Шаня весело хохотала.
– Я из рода бедных карпов! – шаловливо запела она. Евгений, улыбаясь, говорил:
– Собственно говоря, в сущности, живопись – пустяки и ни на что не нужна.
– Ну как же? А портреты? – возразила Шаня.
– На то есть фотография, – говорил Евгений. – Собственно говоря, живопись – даже ложный вид искусства. Вдруг изображено движение, – и вдруг оно неподвижно. Даже нелепо.
– А я так люблю смотреть картинки, – простодушно сказала Шаня.
Евгений снисходительно улыбнулся.
– Детки все любят рисуночки да картиночки, – сказал он с покровительственною ласкою в голосе.
– Вовсе я не детка! – капризно сказала Шаня.
– Ты – очаровательное создание, – сказал Евгений.
– А ты, – знаешь, кто ты для меня? – спросила Шаня.
– Ну, кто?
Шаня сказала восторженно:
– Ты – мой бог!
Евгений самодовольно улыбнулся.
– Вам, женщинам, – сказал он, – надо перед кем-нибудь преклоняться.

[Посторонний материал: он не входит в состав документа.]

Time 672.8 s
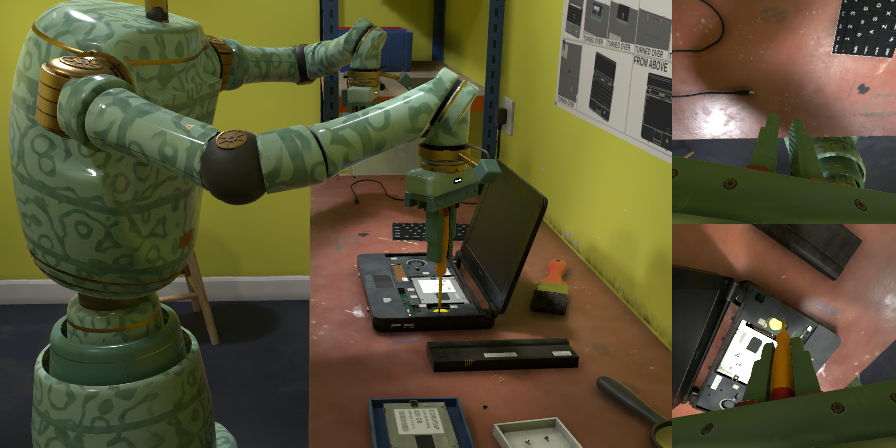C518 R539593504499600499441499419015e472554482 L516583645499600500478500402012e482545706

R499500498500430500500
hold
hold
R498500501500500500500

Вы без этого не можете.
Посидели с часок. Время, конечно, промчалось незаметно. Шаня сидела бы хоть до звонка к закрытию сада. Но Евгений взглянул на часы, Юлия покашливала, прохаживаясь поодаль. Шаня вздохнула, – пора уже расставаться. Она сказала грустно:
– Когда же мы еще увидимся? И где?
Евгений улыбнулся с видом превосходства и сказал:
– Я все придумал. Следующий раз мы встретимся в «Бристоле». Возьмем отдельный кабинет.
Говорят, что во всяком большом русском городе есть гостиница «Бристоль». Была такая гостиница и в Крутогорске.
Глава двадцать шестая
Раза два-три в неделю Шаня и Евгений стали встречаться в гостиницах, то в одной, то в другой. Выбирали гостиницы подальше от центра города. Не ходили в одну и ту же часто, чтобы не примелькаться слугам.
Сначала за вино и за фрукты платил один Евгений. Потом Шаня настояла, чтобы он позволил иногда ей платить. Евгений немного поспорил, но скоро согласился, и уже ему стало это нравиться. Он же любил тратить деньги только на себя. И вот Шане все чаще доставалась честь расплачиваться по счету. Это ее очень радовало. У нее были свои деньги, – то отец пришлет, то дядя Жглов выдаст часть процентов с ее капитала.
Встречи их в это время еще были совсем невинны. Посидят, поговорят, выпьют вина немного, обменяются десятками нежных, безгрешных поцелуев и разойдутся.
Недолго нравилась Шане таинственная обстановка этих свиданий, – таинственная, но грязная, пошлая, иногда томительная, как кошмар в ясный день, – эта потертая мебель и захватанные портьеры, – эти надоедливые звуки чужого пьяного разгула за стеною, – эти пытливые взоры нагло-услужливых лакеев. Иногда так гадко все это казалось, что, вернувшись домой, Шаня плакала украдкой.
Мало думала в эти дни Шаня о том, что будет с нею дальше. Ведь Евгений сказал ей:
– Как только кончу курс, так сейчас же повенчаюсь с тобою.
Чего же ей больше! Надобно верить и ждать.
Но хотелось видеться с Евгением чаще и дольше. Как же это устроить? У себя принимать Евгения нечего было и думать: у дяди Жглова – строгие порядки в доме. Общих знакомых в этом городе у них не было. Как тут быть?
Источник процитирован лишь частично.